I am aware of an elegant approach contributed by Markus Scheuer as an answer to Different methods to compute Basel problem. Although this answers my question partially I am looking for different attempts. For example within Jack D'Aurizio's notes there is a way proposed exploiting creative telescoping $($see page $5$f.$)$, which I do not understand completely (yet).
Hence I have come across a proof of a similar equality concerning $\zeta(3)$ on AoPS given by pprime I am
confident that there are in fact other possible methods.
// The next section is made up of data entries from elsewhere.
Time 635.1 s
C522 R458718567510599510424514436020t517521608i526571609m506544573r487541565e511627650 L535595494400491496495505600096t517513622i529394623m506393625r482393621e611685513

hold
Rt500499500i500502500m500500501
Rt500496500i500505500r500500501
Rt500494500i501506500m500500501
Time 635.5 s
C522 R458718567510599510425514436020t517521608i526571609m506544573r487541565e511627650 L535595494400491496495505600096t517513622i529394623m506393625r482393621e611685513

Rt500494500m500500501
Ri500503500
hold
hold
I would like to see attempts of proving $(1)$ besides the ones mentioned which do not rely on actually showing that they both equal $\dfrac{\pi^2}6$. Preferably these should be in the spirit of Markus Scheuer's or Jack D'Aurizio's approaches rather than the one similar by pprime.
Thanks in advance!
EDIT I
I have found another interesting approach, again by Jack D'Aurizio, which can be found here utilizing harmonic sums and creative telescoping in combination.
EDIT II
As pointed out by Zacky on page $31$ of Jack's notes another method can be found which makes it three possibilities provided by Jack alone. Quite impressive!
Best Answer
Here is a way, although I am not sure that this is what you seek to find.
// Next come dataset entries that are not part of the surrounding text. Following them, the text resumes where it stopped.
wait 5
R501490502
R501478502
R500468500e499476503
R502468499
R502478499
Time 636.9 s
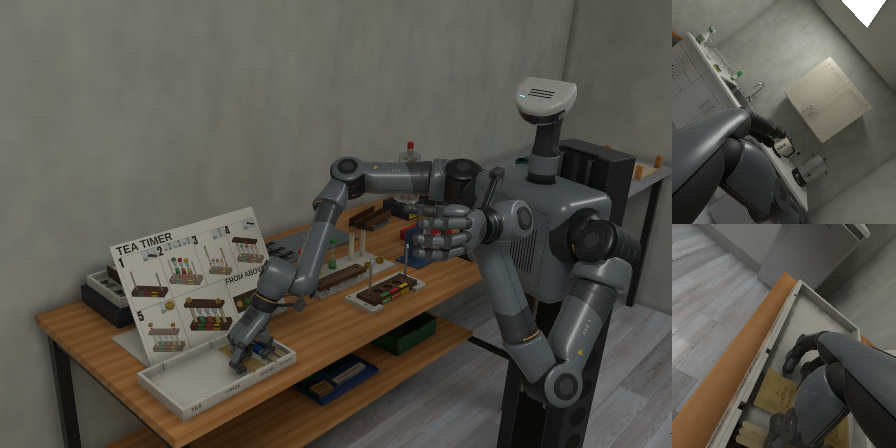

Since we have $$ \frac{1}{\binom{2n}{n}} =\frac{n!n!}{(2n)!} $$ by the binomial identity, we obtain $$ \frac{1}{n^2\binom{2n}{n}} =\frac{(n-1)!(n-1)!}{(2n)!} =\frac{\color{purple}{\Gamma(n)\Gamma(n)}}{2n\color{purple}{\Gamma(n+n)}}=\frac{1}{2n}\color{purple}{B(n,n)} $$ Therefore we get \begin{align*} \sum_{n=1}^\infty \frac{1}{n^2\binom{2n}{n}} & =\frac12\sum_{n=1}^\infty \frac{1}{n}\color{purple}{B(n,n)} =\frac12\sum_{n=1}^\infty \frac{1}{n}\color{purple}{\int_0^1 (x(1-x))^{n-1}dx} \\ & = -\frac12\int_0^1 \frac{1}{x(1-x)} \color{blue}{\left(-\sum_{n=1}^\infty \frac{(x(1-x))^{n}}{n}\right)}dx = - \frac12 \int_0^1 \frac{\color{blue}{\ln(1-x(1-x))}}{x(1-x)}dx \\ & = -\frac12 \bigg(\int_0^1 \frac{\ln(1-x(1-x))}{x}dx+\underbrace{\int_0^1 \frac{\ln(1-x(1-x))}{1-x}dx}_{1-x\ \rightarrow \ x}\bigg) \\ & = - \frac12\left(\int_0^1 \frac{\ln(1-x(1-x))}{x}dx +\int_0^1 \frac{\ln(1-(1-x)x)}{x}dx\right) \\ & = - \int_0^1 \frac{\ln(1-x+x^2)}{x}dx = - \int_0^1 \frac{\ln\left(\frac{1+x^3}{1+x}\right)}{x}dx \\ & = \int_0^1 \frac{\ln(1+x)}{x}dx-\underbrace{\int_0^1 \frac{\ln(1+x^3)}{x}dx}_{x^3 \rightarrow x} \\ & = \int_0^1 \frac{\ln(1+x)}{x}dx -\frac13 \int_0^1 \frac{\ln(1+x)}{x}dx =\frac23\int_0^1 \frac{\ln(1+x)}{x}dx \end{align*} $\quad \quad \quad \quad \quad \quad \displaystyle{ =\frac13 \int_0^1 \frac{\ln x}{x-1}dx}$$\displaystyle{=-\frac13\sum_{n=0}^\infty \int_0^1 x^n \ln xdx= \frac13 \sum_{n=0}^\infty \frac{1}{(n+1)^2}=\frac13 \sum_{n=1}^\infty \frac{1}{n^2}}$
As an alternative just take $x=1$ in the following relation shown by Felix Marin: $$ \sum_{n = 1}^{\infty}{x^{n} \over n^{2}{2n \choose n}} =-\int_{0}^{1} \frac{\ln(1-(1-t)tx)}{t} dt. $$